Genesis gives us two genealogies of Shem, in 10:21-29 and in 11:10-26. The first genealogy lists all five of his sons and five of his grandsons, but then it focuses on the descendants of Arphaxad: Shelah, Eber, and Eber’s two sons Peleg and Joktan. It lists Joktan’s many sons but ignores Peleg’s descendants. But the genealogy in chapter 11 picks up Peleg’s side of the family and takes us through to Abraham. The genealogy in Genesis 5 takes us from Adam to Noah, and the one in Genesis 11 goes from Noah’s son Shem to Terah and his son Abraham.

Except that both lists have ten generations, the listing in 11:10-26 is different from the genealogy in Genesis 5. For one thing, it doesn’t contain the repeated phrase “and he died.” The emphasis is on how old the man was at the birth of his firstborn son. The people named in 11:10-26 didn’t live as long as the men named in Genesis 5. The list begins with Noah’s 950 years and dwindles down to Nahor’s 148 years. The post-flood generations were starting to feel the physical consequences of sin in the human body.
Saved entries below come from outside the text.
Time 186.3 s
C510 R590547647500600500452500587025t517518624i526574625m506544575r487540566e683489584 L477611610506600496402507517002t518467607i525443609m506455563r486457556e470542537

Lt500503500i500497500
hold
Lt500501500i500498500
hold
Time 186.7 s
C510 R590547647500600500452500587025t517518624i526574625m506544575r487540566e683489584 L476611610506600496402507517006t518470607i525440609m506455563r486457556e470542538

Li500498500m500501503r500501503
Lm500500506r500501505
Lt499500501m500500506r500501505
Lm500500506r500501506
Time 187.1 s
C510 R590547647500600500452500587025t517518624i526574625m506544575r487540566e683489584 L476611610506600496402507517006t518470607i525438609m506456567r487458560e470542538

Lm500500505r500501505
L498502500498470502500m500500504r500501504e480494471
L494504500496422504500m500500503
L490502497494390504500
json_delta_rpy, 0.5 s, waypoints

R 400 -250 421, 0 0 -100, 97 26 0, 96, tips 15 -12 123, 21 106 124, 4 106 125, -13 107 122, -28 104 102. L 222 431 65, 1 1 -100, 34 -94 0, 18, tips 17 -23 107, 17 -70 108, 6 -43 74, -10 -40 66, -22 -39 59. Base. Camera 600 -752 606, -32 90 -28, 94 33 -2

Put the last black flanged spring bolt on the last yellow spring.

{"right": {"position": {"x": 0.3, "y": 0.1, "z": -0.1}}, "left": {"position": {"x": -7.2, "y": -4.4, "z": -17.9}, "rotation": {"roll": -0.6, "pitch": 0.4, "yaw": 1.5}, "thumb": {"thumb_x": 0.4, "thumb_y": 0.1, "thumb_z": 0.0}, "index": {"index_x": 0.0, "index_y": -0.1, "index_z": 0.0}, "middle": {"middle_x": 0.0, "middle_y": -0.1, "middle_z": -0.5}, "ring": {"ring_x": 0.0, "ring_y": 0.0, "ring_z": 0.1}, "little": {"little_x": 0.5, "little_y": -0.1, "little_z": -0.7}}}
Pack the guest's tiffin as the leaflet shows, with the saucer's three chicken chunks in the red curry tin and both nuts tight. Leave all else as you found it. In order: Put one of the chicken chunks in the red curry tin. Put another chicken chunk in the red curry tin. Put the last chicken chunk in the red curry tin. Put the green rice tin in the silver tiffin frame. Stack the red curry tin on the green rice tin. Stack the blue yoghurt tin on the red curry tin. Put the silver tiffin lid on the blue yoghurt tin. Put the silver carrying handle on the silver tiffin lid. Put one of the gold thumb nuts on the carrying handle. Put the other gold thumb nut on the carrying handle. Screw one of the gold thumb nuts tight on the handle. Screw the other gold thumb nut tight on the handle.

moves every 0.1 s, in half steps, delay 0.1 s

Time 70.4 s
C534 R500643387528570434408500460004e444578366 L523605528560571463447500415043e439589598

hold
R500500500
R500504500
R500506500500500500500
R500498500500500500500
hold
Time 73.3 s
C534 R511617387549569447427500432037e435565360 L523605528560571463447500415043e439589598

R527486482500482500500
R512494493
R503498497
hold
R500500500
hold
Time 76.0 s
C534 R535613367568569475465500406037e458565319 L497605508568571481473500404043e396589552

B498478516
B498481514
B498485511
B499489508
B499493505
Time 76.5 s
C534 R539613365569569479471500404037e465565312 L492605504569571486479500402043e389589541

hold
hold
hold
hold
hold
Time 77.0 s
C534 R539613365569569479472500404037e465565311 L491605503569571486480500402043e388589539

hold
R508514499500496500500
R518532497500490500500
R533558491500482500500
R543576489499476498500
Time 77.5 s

The important thing about this genealogy is that it records the faithfulness of God in watching over His people and fulfilling His promises. What to us is only a list of names was to God a “bridge” from the appointment of Shem to the call of Abraham. God has deigned to use people to help accomplish His will on earth, and people are fragile and not always obedient. But the “bridge” was built and the covenant promises sustained.